Once a week, and not on the same day of each week, just decide to cook and serve nothing but veggies for dinner. Ignore your meat and potatoes–loving husband and your hamburger-addicted kids and try some new recipes that I promise will offer the same satisfaction as a meal with meat. There are enough bean and egg recipes out there to keep you cooking all year, but you don’t always have to include those either. Remember what Redzepi said and take heed.

Saveur magazine’s annual 100 Best issue (Jan/Feb 2013) lists as No. 10 Skin-on Roasted Beets. “Is there anything quite as gorgeous as an unpeeled roasted red beet? Glistening in olive oil and dusted with salt and pepper, beets cook to a moist softness. Their hue deepens to a tantalizing garnet.
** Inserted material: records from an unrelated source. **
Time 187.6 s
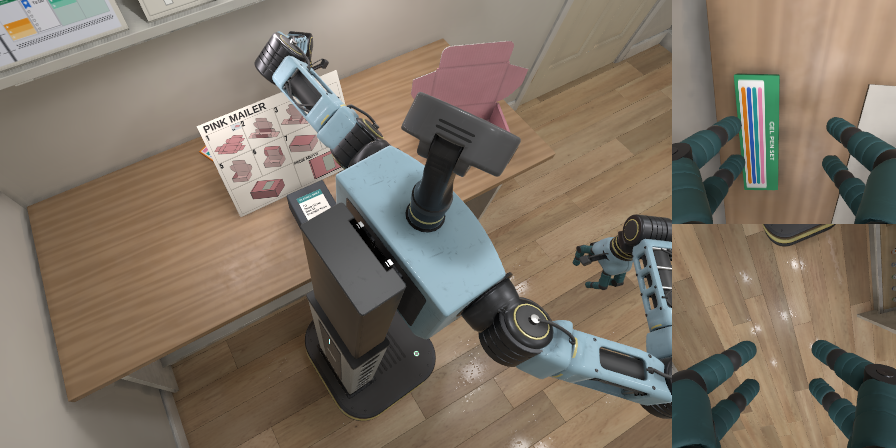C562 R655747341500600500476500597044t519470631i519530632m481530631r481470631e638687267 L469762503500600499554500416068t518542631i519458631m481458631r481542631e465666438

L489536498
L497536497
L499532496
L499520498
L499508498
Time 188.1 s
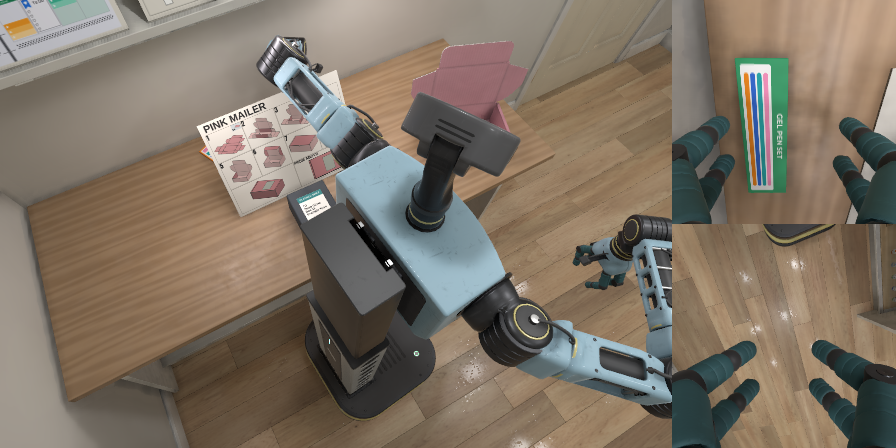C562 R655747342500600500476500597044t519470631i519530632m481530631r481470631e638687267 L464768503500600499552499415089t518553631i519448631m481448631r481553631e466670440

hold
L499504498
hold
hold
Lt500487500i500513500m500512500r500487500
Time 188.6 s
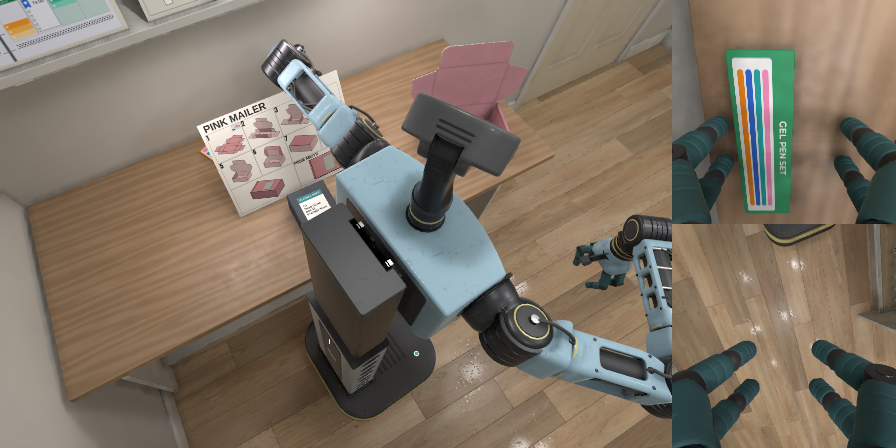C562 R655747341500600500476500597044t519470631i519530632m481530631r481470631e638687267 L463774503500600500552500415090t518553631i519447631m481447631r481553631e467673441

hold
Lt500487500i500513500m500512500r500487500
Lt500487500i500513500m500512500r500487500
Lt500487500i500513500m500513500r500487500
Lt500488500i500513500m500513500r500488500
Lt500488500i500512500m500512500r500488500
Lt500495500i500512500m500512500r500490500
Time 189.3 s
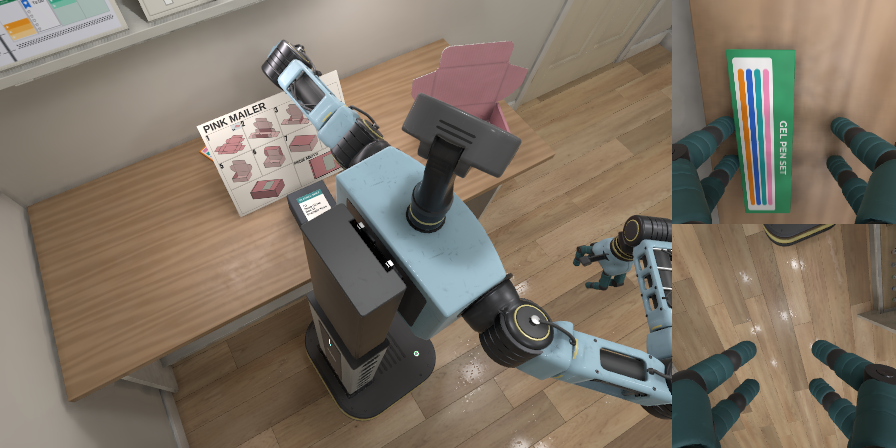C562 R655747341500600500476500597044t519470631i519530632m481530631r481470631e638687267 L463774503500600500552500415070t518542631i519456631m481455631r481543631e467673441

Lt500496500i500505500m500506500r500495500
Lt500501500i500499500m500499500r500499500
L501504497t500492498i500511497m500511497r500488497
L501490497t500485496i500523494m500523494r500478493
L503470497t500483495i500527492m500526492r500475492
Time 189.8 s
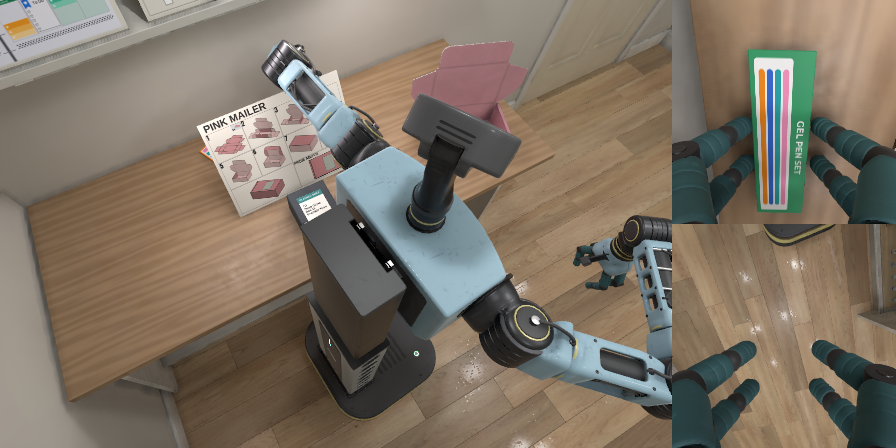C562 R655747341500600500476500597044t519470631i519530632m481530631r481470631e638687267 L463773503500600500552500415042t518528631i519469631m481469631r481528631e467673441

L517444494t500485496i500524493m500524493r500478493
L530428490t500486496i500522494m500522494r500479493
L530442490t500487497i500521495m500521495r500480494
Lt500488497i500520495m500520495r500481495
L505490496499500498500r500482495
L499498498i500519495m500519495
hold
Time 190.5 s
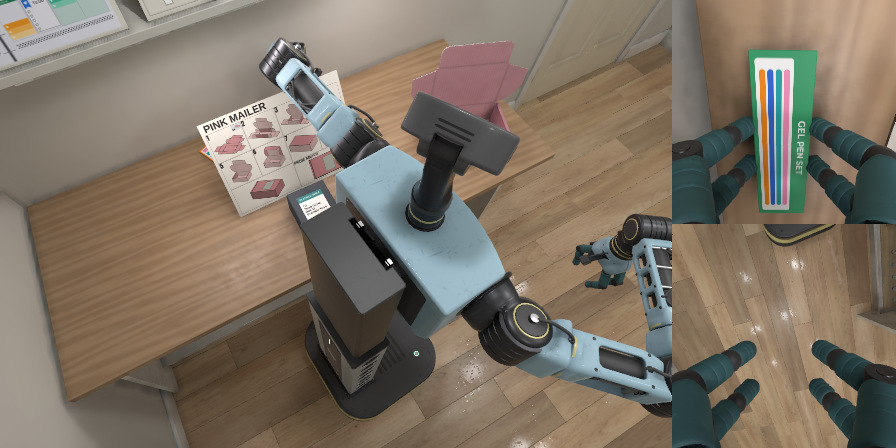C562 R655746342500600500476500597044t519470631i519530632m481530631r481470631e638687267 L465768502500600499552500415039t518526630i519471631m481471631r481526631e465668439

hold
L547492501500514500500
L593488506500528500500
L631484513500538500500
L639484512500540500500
The sugars concentrate and, in places, caramelize as the juices seep out of the roots’ paper-thin skins, which crisp delectably as they cook. The roasting tames the beets’ natural earthiness, and a mouthwatering sweetness takes hold.”

If you are ready to attack a beet or a winter squash in your kitchen right now, you can also try this Carrot Salad with Yogurt and Coriander or Jamie Oliver’s Sweet Potato and Chorizo Soup. And feel free to share your own favorites by posting a comment.